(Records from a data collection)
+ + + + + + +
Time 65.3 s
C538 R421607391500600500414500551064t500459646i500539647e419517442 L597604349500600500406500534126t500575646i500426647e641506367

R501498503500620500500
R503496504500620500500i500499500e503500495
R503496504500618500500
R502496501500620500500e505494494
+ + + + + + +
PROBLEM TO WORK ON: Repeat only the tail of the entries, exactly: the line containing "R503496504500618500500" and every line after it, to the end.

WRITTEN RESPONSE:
R503496504500618500500
R502496501500620500500e505494494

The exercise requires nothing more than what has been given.